The mean (± SD) Hb in patients with and without DR was 11.24 (± 2.1) g/dl and 12.71 (± 2.1) g/dl, respectively; mean (± SD) albumin excretion per day in patients with and without retinopathy was 688 (± 99.6) g/day and 124.6 (± 49.5) g/day, respectively. Duration of diabetes (P <0.001), anemia (P <0.001), microalbuminuria (P <0.001), systemic hypertension (P = 0.001) and glycemic control indicated by HbA1C level (P = 0.002) were found to be significant risk factors for occurrence and increasing severity of DR on univariate analysis. Even on multivariate analysis, the correlation remained significant for all factors except systemic hypertension and glycemic control [Table 2].
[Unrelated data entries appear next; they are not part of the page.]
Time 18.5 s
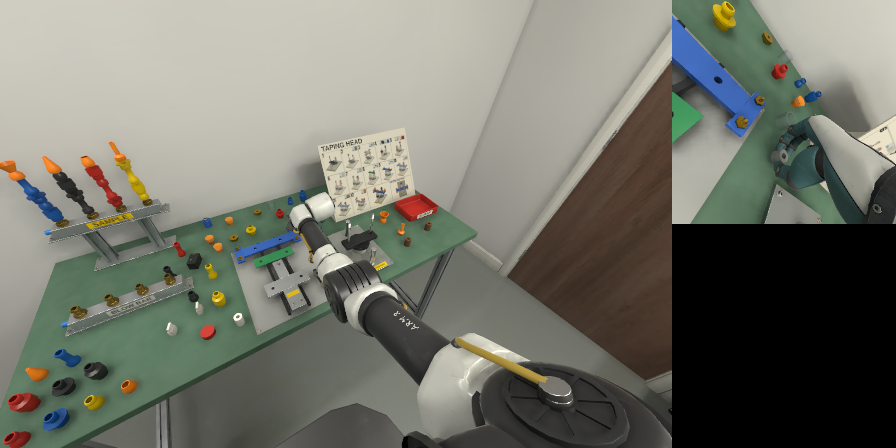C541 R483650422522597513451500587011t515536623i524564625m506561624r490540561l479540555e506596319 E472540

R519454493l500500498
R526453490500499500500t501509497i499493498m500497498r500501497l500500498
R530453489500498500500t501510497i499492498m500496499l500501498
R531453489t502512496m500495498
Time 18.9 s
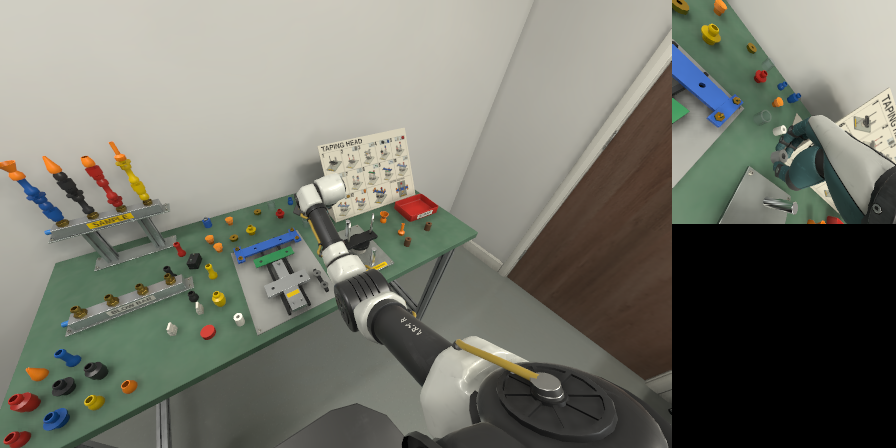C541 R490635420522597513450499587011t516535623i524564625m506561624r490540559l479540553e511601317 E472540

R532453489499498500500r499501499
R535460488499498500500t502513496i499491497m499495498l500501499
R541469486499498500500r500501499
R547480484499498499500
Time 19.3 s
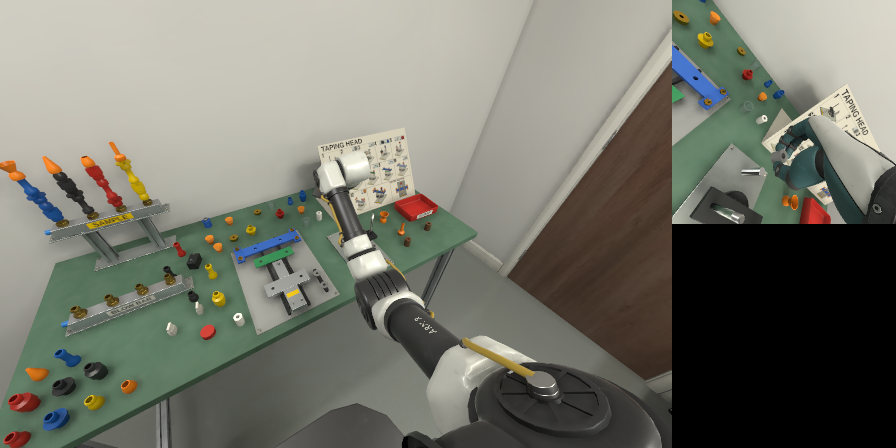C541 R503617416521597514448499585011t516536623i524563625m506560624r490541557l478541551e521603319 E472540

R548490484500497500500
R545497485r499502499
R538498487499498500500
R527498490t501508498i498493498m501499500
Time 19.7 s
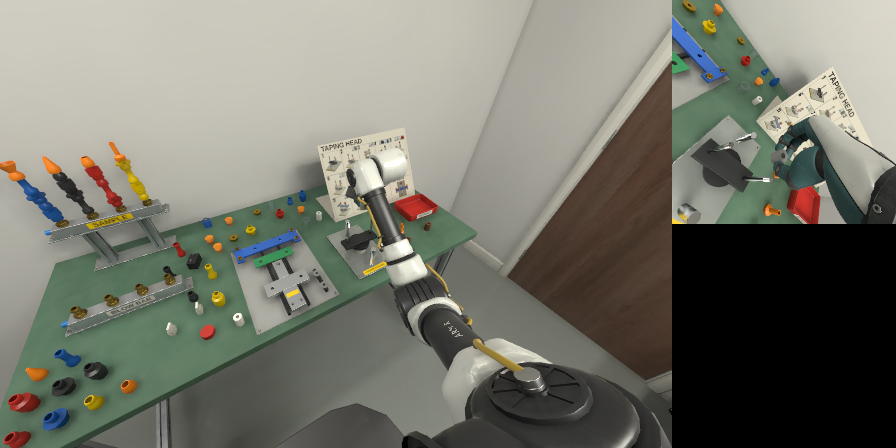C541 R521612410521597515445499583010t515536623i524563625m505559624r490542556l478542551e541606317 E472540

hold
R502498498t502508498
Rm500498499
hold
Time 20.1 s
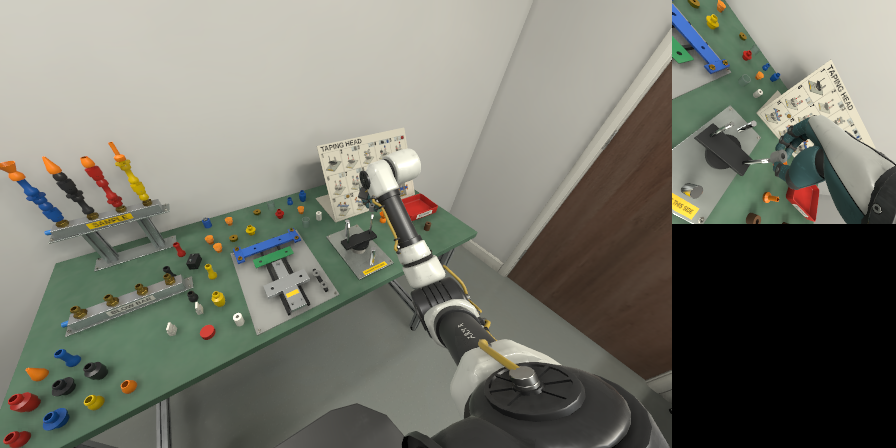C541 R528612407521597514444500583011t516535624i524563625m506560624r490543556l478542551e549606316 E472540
Duration of diabetes (P <0.001), microalbuminuria (P <0.001) and anemia (P = 0.002) showed statistically significant correlation with hard exudate formation and the occurrence of clinically significant macular edema, both on univariate and multivariate analyses [Table 3]. These factors also showed statistically significant correlation with DR without CSME.
In our study, the association of microalbuminuria with the occurrence and severity of DR, occurrence of hard exudate and CSME remained strong even after correction for duration of diabetes, one of the most important predictors of DR and other co-morbid conditions. An independent association between microalbuminuria and NPDR was observed in a study from Cameroon by Sobngwi et al. Singh et al. found that increasing albuminuria was significantly associated with PDR. Larger cross-sectional studies have concluded that microalbuminuria is a reliable marker for DR. However, a recent study from Thailand has found no significant association between retinopathy and microalbuminuria.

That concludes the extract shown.